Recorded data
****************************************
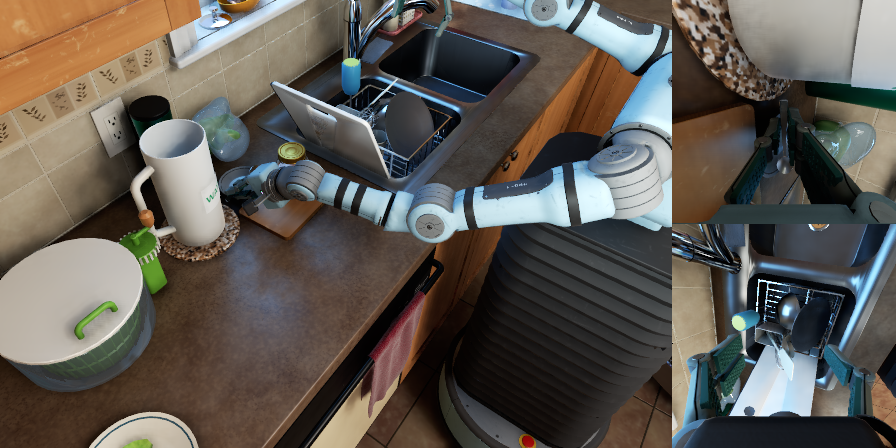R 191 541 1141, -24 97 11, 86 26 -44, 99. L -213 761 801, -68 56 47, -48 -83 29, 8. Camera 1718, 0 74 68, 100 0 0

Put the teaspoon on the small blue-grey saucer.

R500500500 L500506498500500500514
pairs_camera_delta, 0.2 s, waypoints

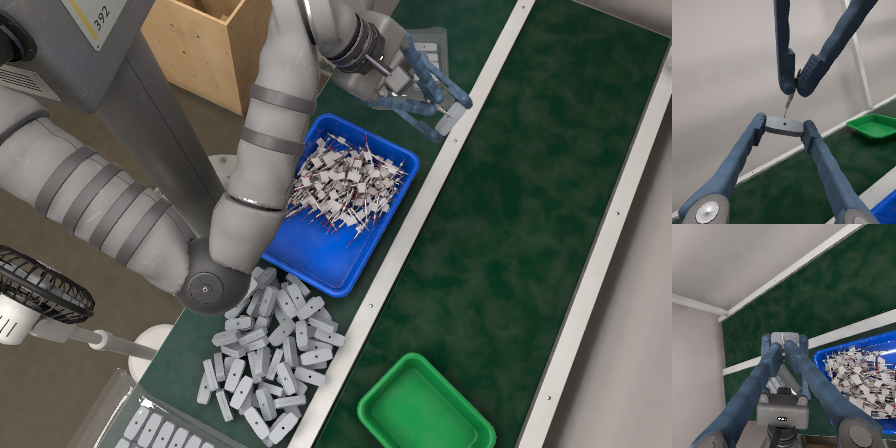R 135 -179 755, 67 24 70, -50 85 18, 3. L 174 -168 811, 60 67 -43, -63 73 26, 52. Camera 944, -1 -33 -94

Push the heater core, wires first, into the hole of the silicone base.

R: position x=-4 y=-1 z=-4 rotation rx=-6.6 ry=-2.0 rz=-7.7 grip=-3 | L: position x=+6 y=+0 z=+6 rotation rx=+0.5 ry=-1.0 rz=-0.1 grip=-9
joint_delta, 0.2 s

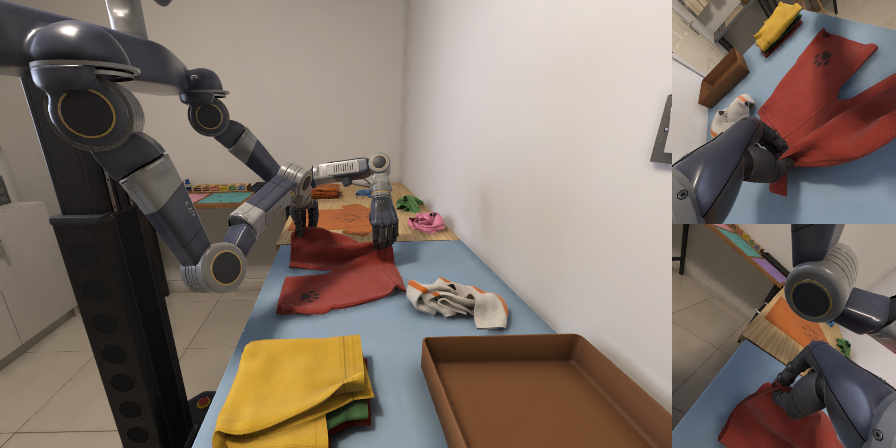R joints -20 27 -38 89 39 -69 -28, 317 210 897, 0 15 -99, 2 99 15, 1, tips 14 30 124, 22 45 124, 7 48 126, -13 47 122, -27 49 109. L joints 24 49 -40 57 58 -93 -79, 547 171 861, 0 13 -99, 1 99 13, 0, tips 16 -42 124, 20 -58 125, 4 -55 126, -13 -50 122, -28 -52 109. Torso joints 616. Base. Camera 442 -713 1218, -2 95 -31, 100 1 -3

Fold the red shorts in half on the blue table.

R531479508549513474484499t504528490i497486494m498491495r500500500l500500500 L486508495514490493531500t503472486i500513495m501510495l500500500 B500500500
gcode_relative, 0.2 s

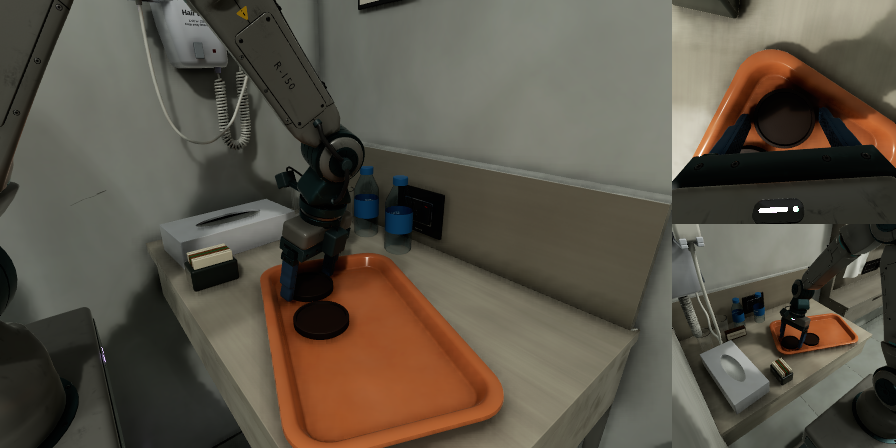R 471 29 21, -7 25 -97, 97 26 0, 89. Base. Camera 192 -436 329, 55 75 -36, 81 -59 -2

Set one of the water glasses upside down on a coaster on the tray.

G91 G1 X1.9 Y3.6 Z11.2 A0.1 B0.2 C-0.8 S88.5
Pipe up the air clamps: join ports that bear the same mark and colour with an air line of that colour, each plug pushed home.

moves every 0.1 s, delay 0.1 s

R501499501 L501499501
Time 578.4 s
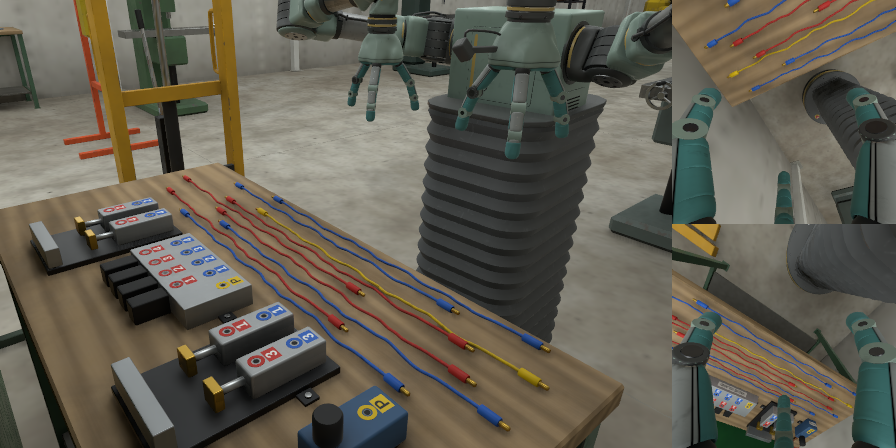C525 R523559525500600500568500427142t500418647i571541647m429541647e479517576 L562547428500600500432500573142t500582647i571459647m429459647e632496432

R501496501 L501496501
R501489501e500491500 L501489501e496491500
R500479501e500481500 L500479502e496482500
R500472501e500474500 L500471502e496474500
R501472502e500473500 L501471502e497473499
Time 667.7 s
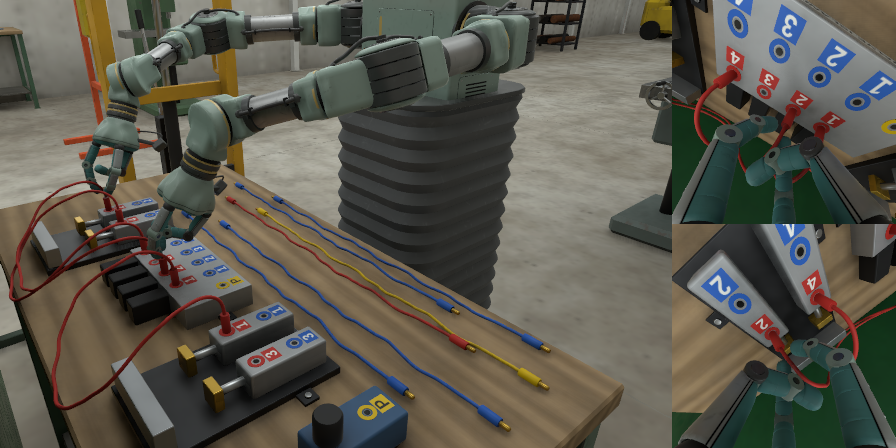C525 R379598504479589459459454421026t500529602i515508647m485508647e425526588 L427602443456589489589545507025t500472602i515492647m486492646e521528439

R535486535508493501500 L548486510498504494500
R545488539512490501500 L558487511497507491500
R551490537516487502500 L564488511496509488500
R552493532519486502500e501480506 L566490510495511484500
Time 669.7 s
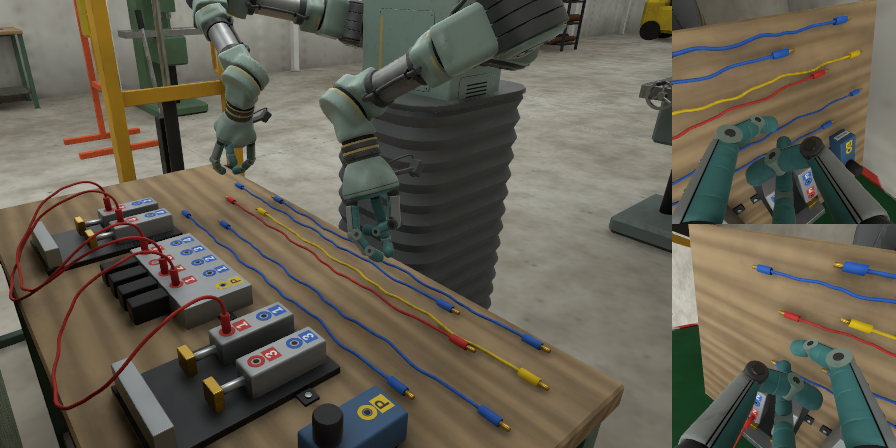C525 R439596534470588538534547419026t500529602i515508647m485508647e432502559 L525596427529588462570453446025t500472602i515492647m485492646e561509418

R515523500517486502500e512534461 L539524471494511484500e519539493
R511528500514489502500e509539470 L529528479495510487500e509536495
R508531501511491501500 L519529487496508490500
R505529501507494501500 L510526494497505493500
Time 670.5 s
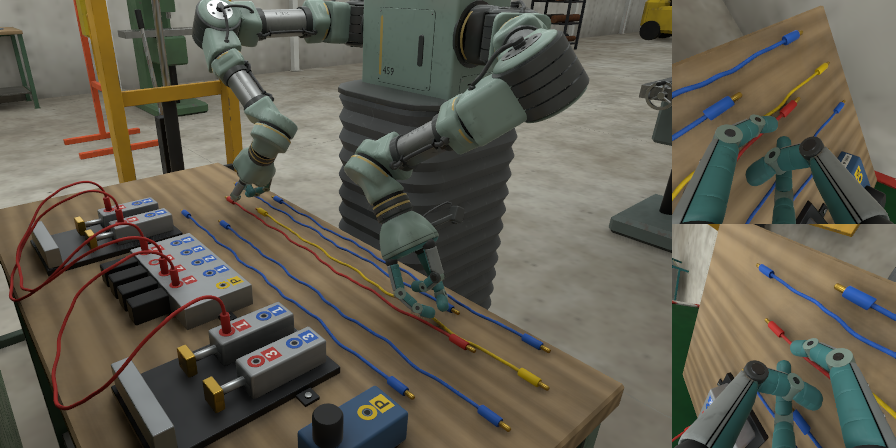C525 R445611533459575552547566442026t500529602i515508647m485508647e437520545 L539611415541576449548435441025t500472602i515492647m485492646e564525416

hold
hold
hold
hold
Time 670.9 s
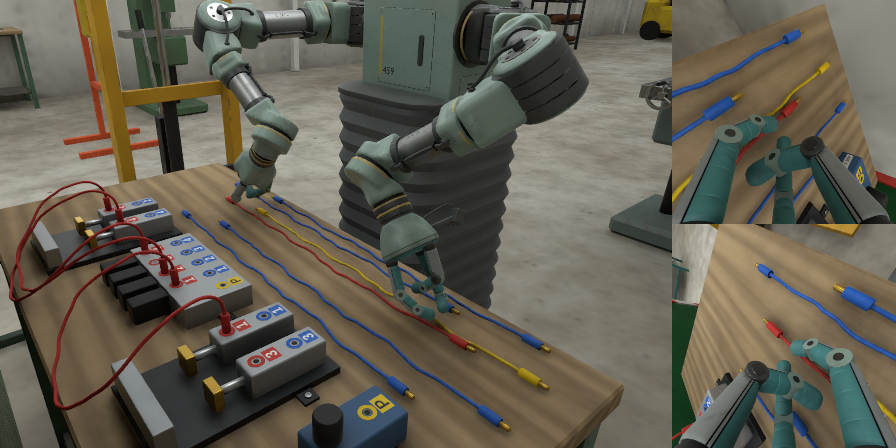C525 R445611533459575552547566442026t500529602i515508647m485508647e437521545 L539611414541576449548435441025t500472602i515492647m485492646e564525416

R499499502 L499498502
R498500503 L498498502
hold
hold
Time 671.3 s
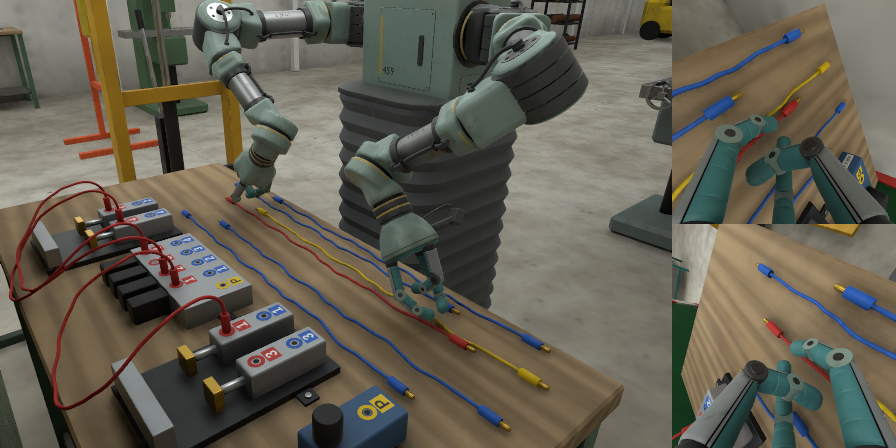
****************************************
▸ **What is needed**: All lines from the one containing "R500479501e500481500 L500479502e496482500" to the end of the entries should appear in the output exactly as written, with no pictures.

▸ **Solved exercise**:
R500479501e500481500 L500479502e496482500
R500472501e500474500 L500471502e496474500
R501472502e500473500 L501471502e497473499
Time 667.7 s
C525 R379598504479589459459454421026t500529602i515508647m485508647e425526588 L427602443456589489589545507025t500472602i515492647m486492646e521528439

R535486535508493501500 L548486510498504494500
R545488539512490501500 L558487511497507491500
R551490537516487502500 L564488511496509488500
R552493532519486502500e501480506 L566490510495511484500
Time 669.7 s
C525 R439596534470588538534547419026t500529602i515508647m485508647e432502559 L525596427529588462570453446025t500472602i515492647m485492646e561509418

R515523500517486502500e512534461 L539524471494511484500e519539493
R511528500514489502500e509539470 L529528479495510487500e509536495
R508531501511491501500 L519529487496508490500
R505529501507494501500 L510526494497505493500
Time 670.5 s
C525 R445611533459575552547566442026t500529602i515508647m485508647e437520545 L539611415541576449548435441025t500472602i515492647m485492646e564525416

hold
hold
hold
hold
Time 670.9 s
C525 R445611533459575552547566442026t500529602i515508647m485508647e437521545 L539611414541576449548435441025t500472602i515492647m485492646e564525416

R499499502 L499498502
R498500503 L498498502
hold
hold
Time 671.3 s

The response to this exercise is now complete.